Playing devil's advocate, a potential concern with this type of service could be what happens if the vendor's server goes down. As we are talking enterprise software, I'm not saying that a vendor's service will go down frequently. All vendors provide SLAs so it's an unlikely use case. I'm also not saying that your application would blow up if the vendor's servers were down. All leading vendor's SDKs will have capabilities to prevent that, however, it might be a consideration for your list.

The second approach to implementing a feature flag uses a configuration file to bridge the gap between the codebase and the vendor's platform. The tool that I have the most familiarity with that uses this type of approach is Optimizely. As far as I'm aware Optimizely is the only tool in the market to use this approach.
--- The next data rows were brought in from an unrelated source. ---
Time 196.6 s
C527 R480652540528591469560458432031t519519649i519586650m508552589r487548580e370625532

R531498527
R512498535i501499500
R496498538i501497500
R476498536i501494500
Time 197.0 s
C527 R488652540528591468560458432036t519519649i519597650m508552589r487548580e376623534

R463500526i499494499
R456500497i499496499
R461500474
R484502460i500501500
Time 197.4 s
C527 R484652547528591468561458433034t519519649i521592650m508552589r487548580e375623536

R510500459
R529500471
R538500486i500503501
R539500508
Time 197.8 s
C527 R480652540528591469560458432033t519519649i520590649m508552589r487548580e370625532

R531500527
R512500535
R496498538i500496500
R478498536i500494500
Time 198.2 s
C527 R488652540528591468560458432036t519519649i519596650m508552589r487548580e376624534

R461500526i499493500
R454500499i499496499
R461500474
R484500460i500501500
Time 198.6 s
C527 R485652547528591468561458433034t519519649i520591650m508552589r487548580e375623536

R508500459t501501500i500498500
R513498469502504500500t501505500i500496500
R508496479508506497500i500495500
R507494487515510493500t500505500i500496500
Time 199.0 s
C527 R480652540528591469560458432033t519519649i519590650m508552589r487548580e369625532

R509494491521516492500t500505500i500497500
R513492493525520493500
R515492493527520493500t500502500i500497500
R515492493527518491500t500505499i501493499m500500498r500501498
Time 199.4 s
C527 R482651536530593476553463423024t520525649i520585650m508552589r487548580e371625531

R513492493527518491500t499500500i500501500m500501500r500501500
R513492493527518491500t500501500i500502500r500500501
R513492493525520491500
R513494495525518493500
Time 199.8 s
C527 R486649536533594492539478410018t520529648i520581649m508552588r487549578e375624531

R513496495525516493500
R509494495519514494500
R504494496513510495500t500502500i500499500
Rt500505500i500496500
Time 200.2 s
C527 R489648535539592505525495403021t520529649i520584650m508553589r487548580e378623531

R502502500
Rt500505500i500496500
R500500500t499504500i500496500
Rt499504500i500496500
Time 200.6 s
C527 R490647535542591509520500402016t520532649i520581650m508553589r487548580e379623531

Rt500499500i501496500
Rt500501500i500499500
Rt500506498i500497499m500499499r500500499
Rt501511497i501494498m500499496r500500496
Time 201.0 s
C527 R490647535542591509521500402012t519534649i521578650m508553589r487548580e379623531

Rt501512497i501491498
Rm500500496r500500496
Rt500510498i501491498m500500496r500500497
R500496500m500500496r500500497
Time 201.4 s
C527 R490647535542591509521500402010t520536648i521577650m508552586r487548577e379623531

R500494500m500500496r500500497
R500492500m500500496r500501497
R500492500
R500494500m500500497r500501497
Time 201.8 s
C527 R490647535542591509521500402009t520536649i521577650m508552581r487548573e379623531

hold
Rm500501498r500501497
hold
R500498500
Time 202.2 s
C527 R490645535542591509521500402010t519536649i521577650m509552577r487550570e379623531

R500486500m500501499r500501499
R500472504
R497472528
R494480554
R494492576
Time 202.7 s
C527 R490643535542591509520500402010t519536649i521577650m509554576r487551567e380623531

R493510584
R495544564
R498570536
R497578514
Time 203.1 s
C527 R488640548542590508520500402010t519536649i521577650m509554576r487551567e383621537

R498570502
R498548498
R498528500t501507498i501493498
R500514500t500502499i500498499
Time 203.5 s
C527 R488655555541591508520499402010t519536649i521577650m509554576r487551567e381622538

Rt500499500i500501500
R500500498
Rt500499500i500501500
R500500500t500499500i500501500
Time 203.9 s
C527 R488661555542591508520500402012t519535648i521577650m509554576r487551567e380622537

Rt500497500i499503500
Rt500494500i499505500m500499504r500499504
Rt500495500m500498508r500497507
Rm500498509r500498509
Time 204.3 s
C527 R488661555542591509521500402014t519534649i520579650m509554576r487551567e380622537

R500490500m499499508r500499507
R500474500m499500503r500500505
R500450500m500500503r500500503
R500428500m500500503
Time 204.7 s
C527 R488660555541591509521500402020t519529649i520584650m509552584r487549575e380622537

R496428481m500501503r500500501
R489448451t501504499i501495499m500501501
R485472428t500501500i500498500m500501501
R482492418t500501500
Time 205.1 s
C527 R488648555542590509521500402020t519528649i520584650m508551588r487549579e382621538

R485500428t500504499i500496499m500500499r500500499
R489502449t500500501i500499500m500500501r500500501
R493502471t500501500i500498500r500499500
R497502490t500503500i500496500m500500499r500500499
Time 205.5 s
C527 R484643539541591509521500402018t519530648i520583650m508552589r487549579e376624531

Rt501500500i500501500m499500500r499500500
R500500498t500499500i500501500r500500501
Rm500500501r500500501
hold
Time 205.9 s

Personally, as someone who has worked with this type of architecture a lot, I can say from first-hand experience the benefits are not immediately obvious. It is only after working on a few projects using this approach, that you can see the additional benefits of having full control over when how and when a flag gets updated.

When using a datafile-based solution, you will have more options to decide on how often your flags are updated. You may opt to only update the configuration file every time you do a release. Alternatively, you may opt to pool Optimizely and update the configuration file every 5 minutes. You could even configure the SDK to make a web request to get the config file every time it is loaded. The takeaway is that the data file approach tends to give you more options.

Again playing devil's advocate, any system that offers more flexibility will come with a trade-off with complexity. As developers need to think about state management, often the code to implement a config-based solution might require a few extra lines to write compared to a streaming flag. This is also true of Optimize ly's multi-experiment per flag feature. Being able to run multiple tests against the same feature flag can be really useful, however, a developer will likely need to write an extra line of code to get that benefit.

Asides from implementation, other feature flagging criteria you should consider are:

  • Support languages
  • Documentation
  • Varibles
  • REST API Access
  • Ci/Cd
  • Scheduling
  • Permissions

At this point, I'm hoping you have a solid understanding of what a feature experimentation tool is and some of the key decision criteria that you will need to consider when picking one. Happy Coding 🤘